Friday, July 2, 2010

Study: US media redefined torture after US started practicing it

By Daniel Tencerwaterboard Study: US media redefined torture after US started practicing it

The US news media radically changed how it reported on the issue of waterboarding after it emerged that US forces had used the practice, says a new study from Harvard University.

The study also found a double standard when defining waterboarding, with news sources commonly referring to waterboarding as "torture" when talking about foreign countries using the practice, but declining to do so when it's being carried out by the United States.

The study (PDF) reports:

From the early 1930's until the modern story broke in 2004, the newspapers that covered waterboarding almost uniformly called the practice torture or implied it was torture: The New York Times characterized it thus in 81.5% (44 of 54) of articles on the subject and The Los Angeles Times did so in 96.3% of articles (26 of 27).
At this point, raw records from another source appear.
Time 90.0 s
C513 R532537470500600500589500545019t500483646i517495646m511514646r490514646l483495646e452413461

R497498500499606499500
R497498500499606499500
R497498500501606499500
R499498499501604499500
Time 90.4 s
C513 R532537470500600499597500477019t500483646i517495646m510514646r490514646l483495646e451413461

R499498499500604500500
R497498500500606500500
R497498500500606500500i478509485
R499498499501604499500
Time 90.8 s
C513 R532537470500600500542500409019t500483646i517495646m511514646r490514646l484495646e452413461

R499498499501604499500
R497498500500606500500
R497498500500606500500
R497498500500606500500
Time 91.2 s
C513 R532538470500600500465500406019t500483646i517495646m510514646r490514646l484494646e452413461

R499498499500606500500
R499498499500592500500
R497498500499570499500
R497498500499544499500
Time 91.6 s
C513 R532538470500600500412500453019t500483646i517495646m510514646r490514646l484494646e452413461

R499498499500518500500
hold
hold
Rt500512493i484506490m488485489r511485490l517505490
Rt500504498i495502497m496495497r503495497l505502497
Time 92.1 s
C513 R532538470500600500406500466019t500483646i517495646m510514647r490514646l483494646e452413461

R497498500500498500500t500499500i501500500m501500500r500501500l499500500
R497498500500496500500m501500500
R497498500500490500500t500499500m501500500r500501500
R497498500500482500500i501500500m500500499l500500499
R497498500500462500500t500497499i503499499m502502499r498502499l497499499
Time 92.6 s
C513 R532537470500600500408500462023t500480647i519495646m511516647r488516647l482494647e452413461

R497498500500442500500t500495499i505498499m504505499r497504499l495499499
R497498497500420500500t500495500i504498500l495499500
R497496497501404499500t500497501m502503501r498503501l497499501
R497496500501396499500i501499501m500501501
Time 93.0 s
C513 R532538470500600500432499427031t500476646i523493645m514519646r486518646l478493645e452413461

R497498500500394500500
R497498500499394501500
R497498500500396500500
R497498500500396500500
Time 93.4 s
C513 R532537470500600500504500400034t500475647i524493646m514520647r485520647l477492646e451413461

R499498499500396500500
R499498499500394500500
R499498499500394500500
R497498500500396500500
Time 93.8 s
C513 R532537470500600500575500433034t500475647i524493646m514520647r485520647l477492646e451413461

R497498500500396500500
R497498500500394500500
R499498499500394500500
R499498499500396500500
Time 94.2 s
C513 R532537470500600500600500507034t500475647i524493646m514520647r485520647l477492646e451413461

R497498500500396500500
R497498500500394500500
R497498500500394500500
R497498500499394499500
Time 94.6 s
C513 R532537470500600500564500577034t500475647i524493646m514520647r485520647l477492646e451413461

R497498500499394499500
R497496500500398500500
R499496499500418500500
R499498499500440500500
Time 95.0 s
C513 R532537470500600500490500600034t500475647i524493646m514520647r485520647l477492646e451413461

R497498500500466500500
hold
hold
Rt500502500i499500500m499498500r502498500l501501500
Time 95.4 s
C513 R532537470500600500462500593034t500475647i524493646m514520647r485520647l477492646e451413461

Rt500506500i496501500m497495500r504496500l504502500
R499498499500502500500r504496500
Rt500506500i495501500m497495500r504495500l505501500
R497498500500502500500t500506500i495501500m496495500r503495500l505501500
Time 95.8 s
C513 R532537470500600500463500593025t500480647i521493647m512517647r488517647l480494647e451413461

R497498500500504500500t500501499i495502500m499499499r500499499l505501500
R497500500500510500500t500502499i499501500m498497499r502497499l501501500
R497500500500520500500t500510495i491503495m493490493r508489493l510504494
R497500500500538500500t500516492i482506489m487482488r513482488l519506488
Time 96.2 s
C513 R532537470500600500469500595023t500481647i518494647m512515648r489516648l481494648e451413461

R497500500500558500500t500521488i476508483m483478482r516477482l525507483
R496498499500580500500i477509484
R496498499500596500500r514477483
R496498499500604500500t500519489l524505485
By contrast, from 2002-2008, the studied newspapers almost never referred to waterboarding as torture. The New York Times called waterboarding torture or implied it was torture in just 2 of 143 articles (1.4%). The Los Angeles Times did so in 4.8% of articles (3 of 63). The Wall Street Journal characterized the practice as torture in just 1 of 63 articles (1.6%). USA Today never called waterboarding torture or implied it was torture.

The study went on to note a marked difference in the way waterboarding is portrayed when the individuals doing the waterboarding are American, and when they're not.

[N]ewspapers are much more likely to call waterboarding torture if a country other than the United States is the perpetrator. In The New York Times, 85.8% of articles (28 of 33) that dealt with a country other than the United States using waterboarding called it torture or implied it was torture while only 7.69% (16 of 208) did so when the United States was responsible. The Los Angeles Times characterized the practice as torture in 91.3% of articles (21 of 23) when another country was the violator, but in only 11.4% of articles (9 of 79) when the United States was the perpetrator.

The study, from Harvard University's Joan Shorenstein Center on the Press, Politics and Public Policy, may be the first empirical evidence of what many media critics have been accusing the US media of, anecdotally, for some time: That the press changed its standards for "torture" once it became known the US was practicing it.